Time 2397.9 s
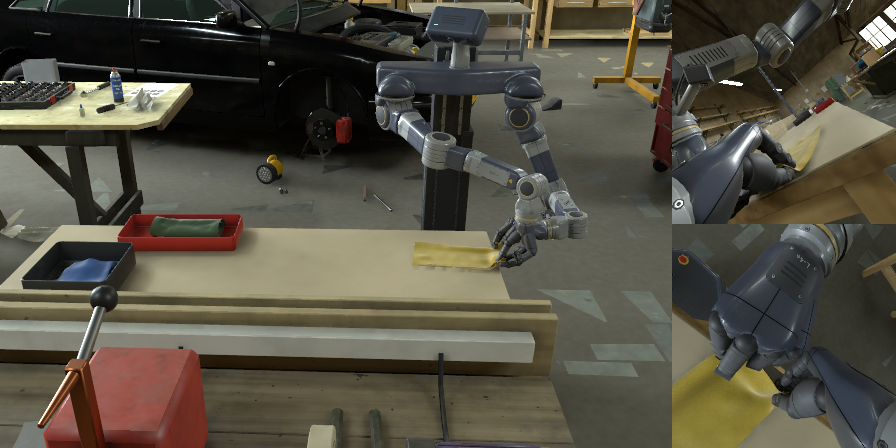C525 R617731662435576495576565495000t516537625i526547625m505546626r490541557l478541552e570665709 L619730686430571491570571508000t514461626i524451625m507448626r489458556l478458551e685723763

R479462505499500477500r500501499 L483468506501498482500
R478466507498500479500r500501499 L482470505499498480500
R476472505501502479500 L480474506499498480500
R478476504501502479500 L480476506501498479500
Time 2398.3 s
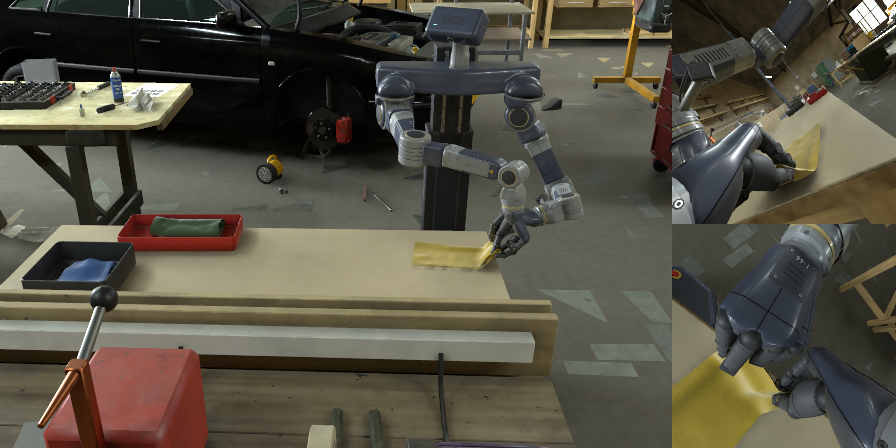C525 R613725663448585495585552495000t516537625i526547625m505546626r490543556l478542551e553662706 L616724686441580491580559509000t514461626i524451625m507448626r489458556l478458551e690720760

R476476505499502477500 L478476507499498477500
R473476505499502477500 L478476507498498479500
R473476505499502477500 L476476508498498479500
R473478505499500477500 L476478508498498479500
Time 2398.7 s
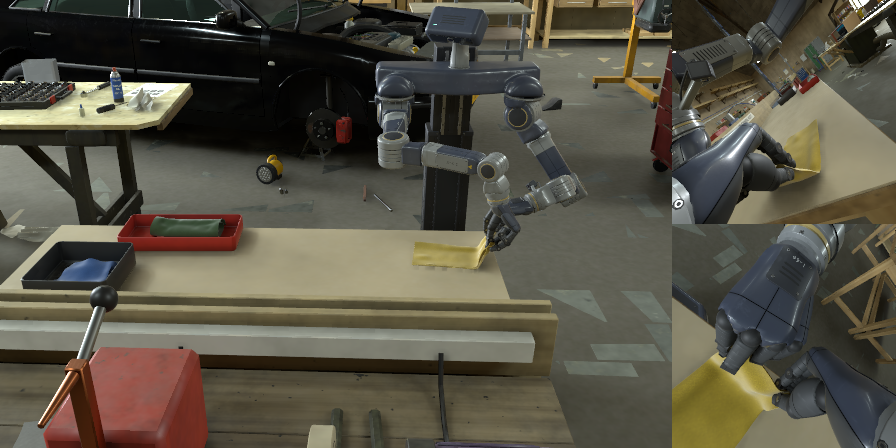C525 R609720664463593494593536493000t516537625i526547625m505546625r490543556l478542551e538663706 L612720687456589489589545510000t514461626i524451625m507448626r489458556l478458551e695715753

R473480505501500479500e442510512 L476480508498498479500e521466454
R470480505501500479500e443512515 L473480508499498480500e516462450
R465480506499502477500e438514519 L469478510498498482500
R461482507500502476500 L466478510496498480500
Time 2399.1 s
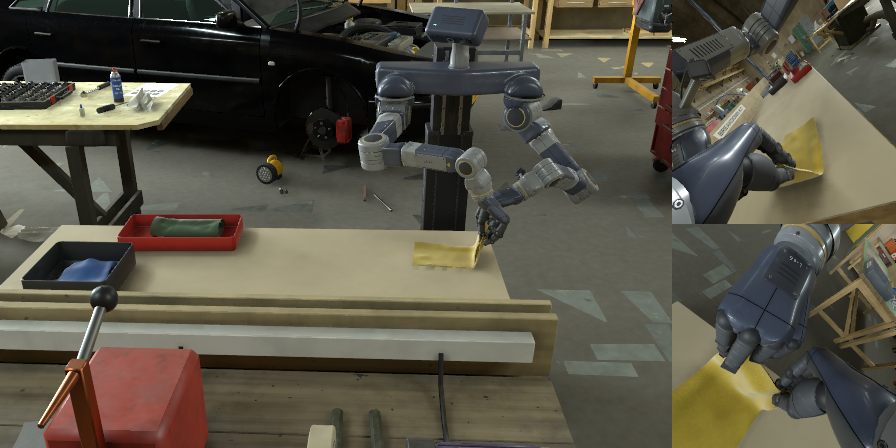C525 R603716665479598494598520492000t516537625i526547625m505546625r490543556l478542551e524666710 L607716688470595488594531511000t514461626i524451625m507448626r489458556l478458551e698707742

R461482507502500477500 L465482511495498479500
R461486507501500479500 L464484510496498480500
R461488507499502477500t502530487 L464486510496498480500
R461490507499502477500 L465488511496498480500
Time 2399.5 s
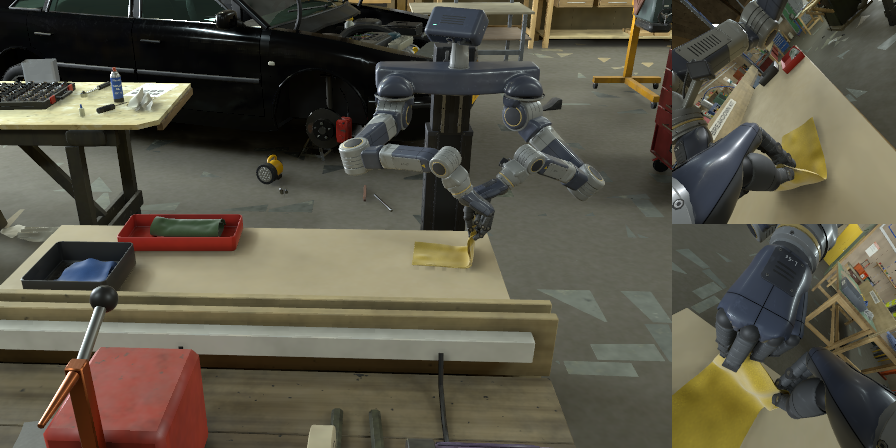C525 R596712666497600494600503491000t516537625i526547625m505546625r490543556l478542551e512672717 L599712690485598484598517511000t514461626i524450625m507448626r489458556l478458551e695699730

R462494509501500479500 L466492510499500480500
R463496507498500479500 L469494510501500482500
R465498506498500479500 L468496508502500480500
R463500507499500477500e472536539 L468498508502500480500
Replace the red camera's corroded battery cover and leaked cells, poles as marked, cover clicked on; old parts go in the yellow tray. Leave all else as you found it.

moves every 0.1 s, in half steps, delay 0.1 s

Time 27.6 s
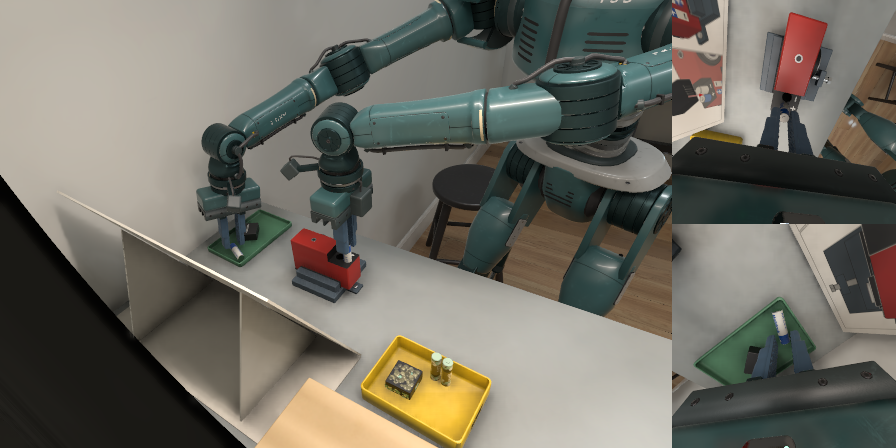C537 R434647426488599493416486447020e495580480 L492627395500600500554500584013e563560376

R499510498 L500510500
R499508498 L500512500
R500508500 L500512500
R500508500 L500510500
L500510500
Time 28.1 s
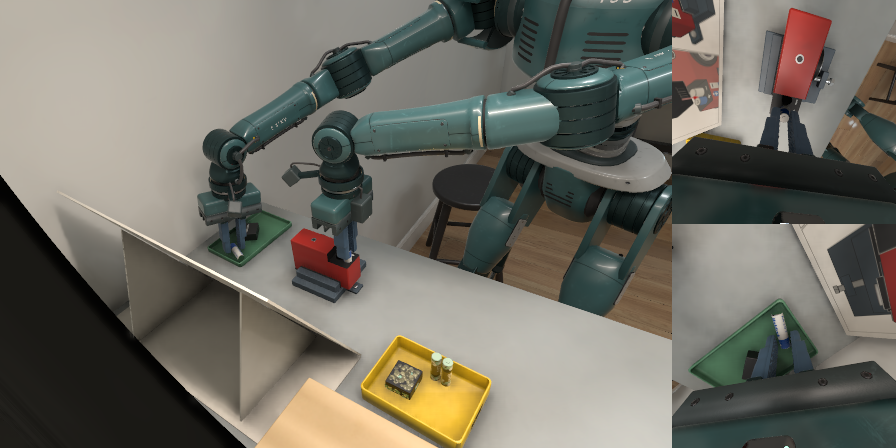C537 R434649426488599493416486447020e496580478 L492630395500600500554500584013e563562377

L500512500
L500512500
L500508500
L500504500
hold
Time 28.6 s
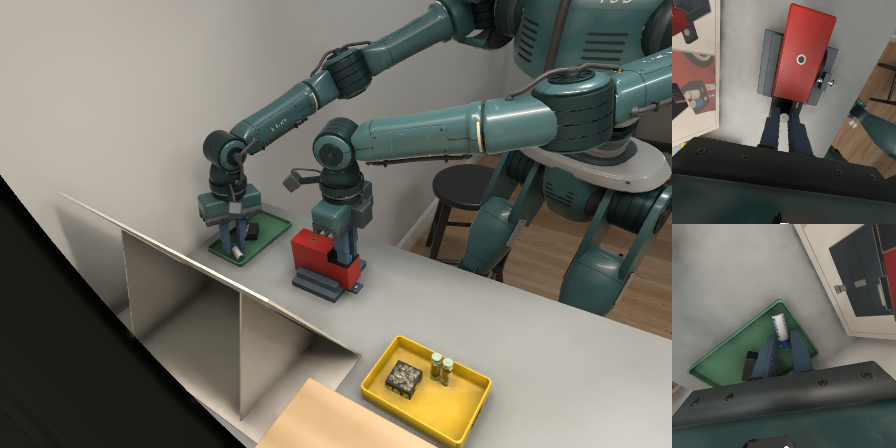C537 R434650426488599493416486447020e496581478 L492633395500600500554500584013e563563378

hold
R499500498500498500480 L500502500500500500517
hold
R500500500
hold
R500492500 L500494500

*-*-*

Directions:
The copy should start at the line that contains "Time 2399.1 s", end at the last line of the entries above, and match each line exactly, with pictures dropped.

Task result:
Time 2399.1 s
C525 R603716665479598494598520492000t516537625i526547625m505546625r490543556l478542551e524666710 L607716688470595488594531511000t514461626i524451625m507448626r489458556l478458551e698707742

R461482507502500477500 L465482511495498479500
R461486507501500479500 L464484510496498480500
R461488507499502477500t502530487 L464486510496498480500
R461490507499502477500 L465488511496498480500
Time 2399.5 s
C525 R596712666497600494600503491000t516537625i526547625m505546625r490543556l478542551e512672717 L599712690485598484598517511000t514461626i524450625m507448626r489458556l478458551e695699730

R462494509501500479500 L466492510499500480500
R463496507498500479500 L469494510501500482500
R465498506498500479500 L468496508502500480500
R463500507499500477500e472536539 L468498508502500480500
Replace the red camera's corroded battery cover and leaked cells, poles as marked, cover clicked on; old parts go in the yellow tray. Leave all else as you found it.

moves every 0.1 s, in half steps, delay 0.1 s

Time 27.6 s
C537 R434647426488599493416486447020e495580480 L492627395500600500554500584013e563560376

R499510498 L500510500
R499508498 L500512500
R500508500 L500512500
R500508500 L500510500
L500510500
Time 28.1 s
C537 R434649426488599493416486447020e496580478 L492630395500600500554500584013e563562377

L500512500
L500512500
L500508500
L500504500
hold
Time 28.6 s
C537 R434650426488599493416486447020e496581478 L492633395500600500554500584013e563563378

hold
R499500498500498500480 L500502500500500500517
hold
R500500500
hold
R500492500 L500494500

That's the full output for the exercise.